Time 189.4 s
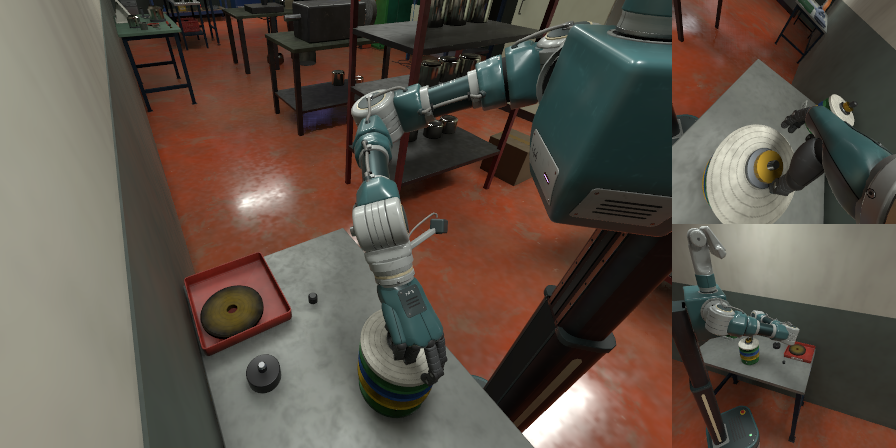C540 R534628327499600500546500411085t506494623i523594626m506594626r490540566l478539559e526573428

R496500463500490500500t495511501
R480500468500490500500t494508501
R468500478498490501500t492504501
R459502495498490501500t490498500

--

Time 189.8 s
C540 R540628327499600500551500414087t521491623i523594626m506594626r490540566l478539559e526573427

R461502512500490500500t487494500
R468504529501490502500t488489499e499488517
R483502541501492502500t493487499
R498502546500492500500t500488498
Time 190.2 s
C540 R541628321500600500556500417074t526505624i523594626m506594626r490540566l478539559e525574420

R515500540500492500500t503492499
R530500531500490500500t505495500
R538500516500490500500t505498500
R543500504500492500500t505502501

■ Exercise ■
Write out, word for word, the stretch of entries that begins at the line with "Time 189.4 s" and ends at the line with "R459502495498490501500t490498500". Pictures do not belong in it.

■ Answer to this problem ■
Time 189.4 s
C540 R534628327499600500546500411085t506494623i523594626m506594626r490540566l478539559e526573428

R496500463500490500500t495511501
R480500468500490500500t494508501
R468500478498490501500t492504501
R459502495498490501500t490498500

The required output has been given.